The horrible events that befell me and that are recorded in these pages did not happen because of hysteria or paranoia.
The horrible events that befell me happened because, as a young human girl, I had no control over my own life. Envious women condemned me. A weak man rejected me. A monster abused me. All because I lacked the power to affect my own fate.
Whatever this new life as a fledgling and, I can only hope, a fully Changed vampyre brings me, I make one promise to myself: I will never allow anyone to gain control over me again. No matter the cost—I will choose my own fate.
That is why last night I killed him. He used and abused me. When he did that he had full control over me. I had to kill him to regain that control. No one will ever harm me without suffering equal or more in return. I pretend to Cordelia and the School Council that I hadn’t intended to kill him, that he had forced me into it, but that is not the truth. Here in these final pages of my journal, I will tell only the truth.
And then the truth will be buried with this book, and with it I bury my past.
Even my mentor, Cordelia, a High Priestess who has power and beauty in equal measure, and who has been in the service of the Goddess of Night, Nyx, for almost two centuries, does not understand my need to balance the scales of my life. The night after I’d been Marked and entered the House of Night, I’d left the infirmary and she’d shown me to my new bedchamber—a beautiful, spacious room that, because of my wounded body, I had to myself.
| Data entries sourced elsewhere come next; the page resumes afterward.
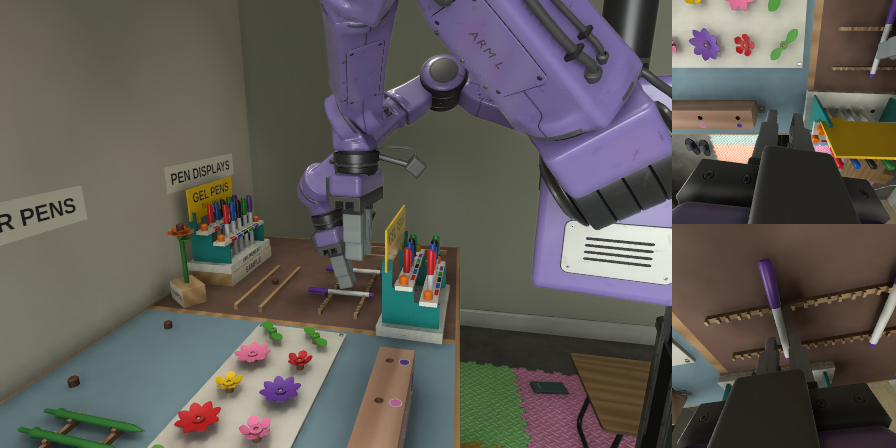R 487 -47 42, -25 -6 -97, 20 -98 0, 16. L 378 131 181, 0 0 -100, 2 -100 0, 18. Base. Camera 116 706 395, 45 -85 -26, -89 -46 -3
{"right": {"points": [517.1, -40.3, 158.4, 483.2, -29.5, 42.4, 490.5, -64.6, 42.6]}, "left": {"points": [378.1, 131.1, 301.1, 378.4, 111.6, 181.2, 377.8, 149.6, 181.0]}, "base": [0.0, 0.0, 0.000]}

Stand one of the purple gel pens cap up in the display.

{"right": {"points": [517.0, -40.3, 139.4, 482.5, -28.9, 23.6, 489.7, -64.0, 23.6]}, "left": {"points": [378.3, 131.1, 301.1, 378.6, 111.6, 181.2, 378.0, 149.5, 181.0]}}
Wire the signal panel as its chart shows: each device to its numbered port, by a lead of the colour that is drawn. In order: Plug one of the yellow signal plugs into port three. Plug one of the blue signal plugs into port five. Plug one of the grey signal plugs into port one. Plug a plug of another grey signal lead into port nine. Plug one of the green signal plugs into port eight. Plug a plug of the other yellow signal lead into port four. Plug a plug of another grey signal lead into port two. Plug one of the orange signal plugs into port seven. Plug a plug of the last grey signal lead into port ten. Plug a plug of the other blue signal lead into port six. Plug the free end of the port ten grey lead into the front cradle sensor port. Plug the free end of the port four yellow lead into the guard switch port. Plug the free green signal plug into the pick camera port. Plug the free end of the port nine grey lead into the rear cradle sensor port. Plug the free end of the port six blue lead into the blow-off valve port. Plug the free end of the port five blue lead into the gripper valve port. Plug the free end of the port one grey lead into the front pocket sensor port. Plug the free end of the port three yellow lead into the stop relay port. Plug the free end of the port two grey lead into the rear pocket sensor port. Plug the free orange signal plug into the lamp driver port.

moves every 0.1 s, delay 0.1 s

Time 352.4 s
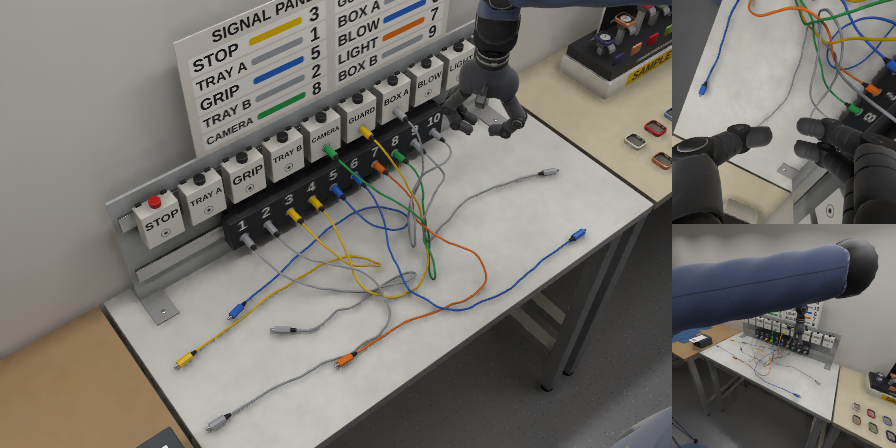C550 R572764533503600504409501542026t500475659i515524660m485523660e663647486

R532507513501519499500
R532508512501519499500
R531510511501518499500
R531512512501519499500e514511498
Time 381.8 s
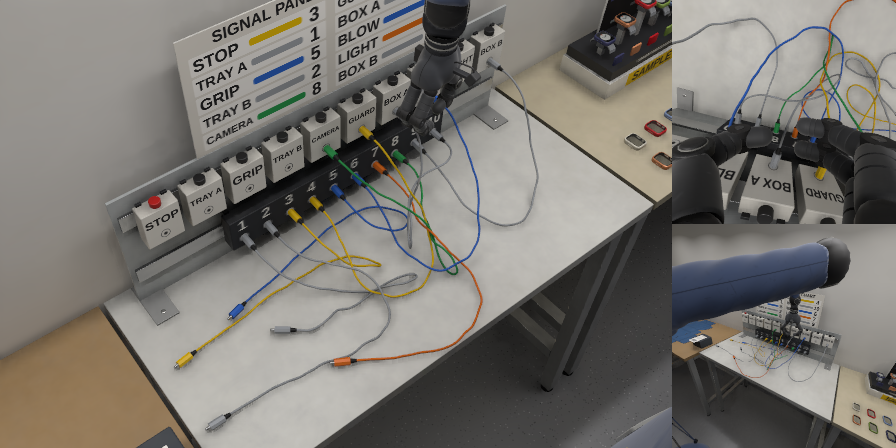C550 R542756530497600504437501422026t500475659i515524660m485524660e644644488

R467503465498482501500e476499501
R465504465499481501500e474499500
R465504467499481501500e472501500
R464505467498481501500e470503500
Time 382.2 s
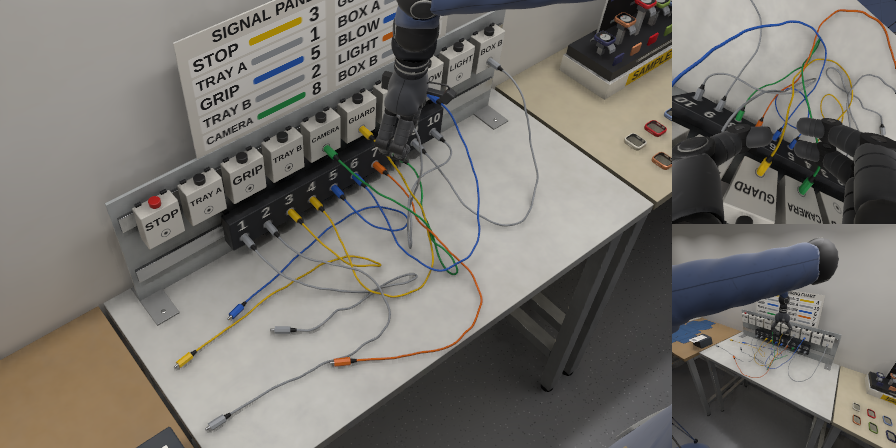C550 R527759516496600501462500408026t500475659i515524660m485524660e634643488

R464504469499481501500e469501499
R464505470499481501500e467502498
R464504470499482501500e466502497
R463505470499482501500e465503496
There she tried to talk with me about him.
“Emily, what that man did to you was abominable. I want you to listen closely to me. You are in no way to blame for the violence he did to you,” she’d said.
“I don’t believe that’s how he and his friends would see it,” I’d said.
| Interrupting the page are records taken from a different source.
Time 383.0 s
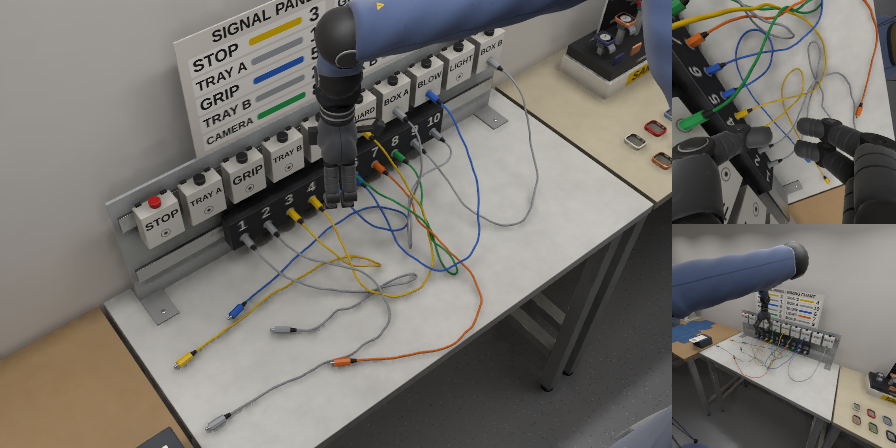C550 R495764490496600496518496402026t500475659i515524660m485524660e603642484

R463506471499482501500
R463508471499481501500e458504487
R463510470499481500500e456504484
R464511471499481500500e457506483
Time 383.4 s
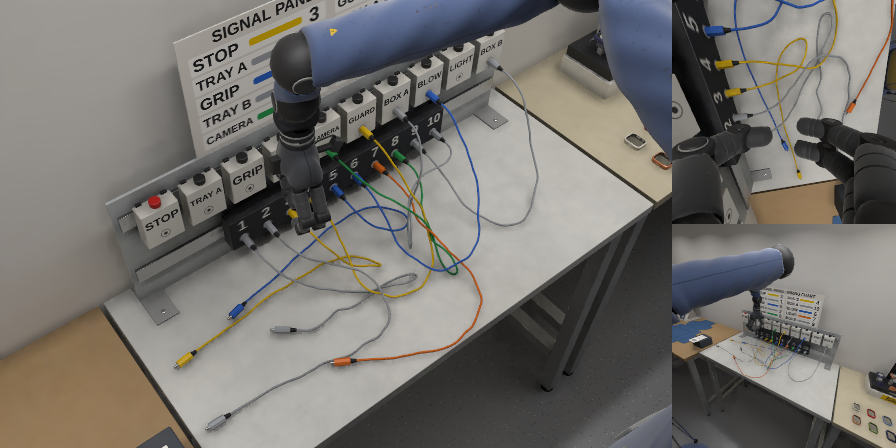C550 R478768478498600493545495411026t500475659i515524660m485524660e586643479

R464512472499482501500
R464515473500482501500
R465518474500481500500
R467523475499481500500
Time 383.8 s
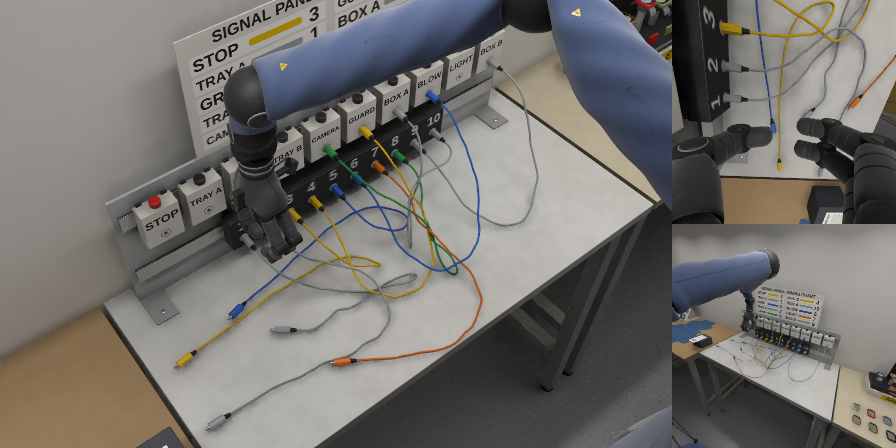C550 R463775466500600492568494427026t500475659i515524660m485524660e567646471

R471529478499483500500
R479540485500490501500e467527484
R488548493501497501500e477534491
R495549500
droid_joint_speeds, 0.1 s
“Human law and vampyre law are not one in the same. Humans have no jurisdiction over us.”
“Why?” I’d asked.
“Because humans and vampyres are not the same. There are, indeed, more of them than us, but we few hold greater wealth and power as individuals than they can ever hope to attain. We are stronger, smarter, more talented, and more beautiful. Without vampyres, their world would be nothing more than a snuffed candle.”
“But, what if he comes after me?”
“He will be stopped. That man will never harm you again. You have my oath on that.” Cordelia hadn’t raised her voice, but I could feel the power of the anger in her words brush across my skin, and I believed her.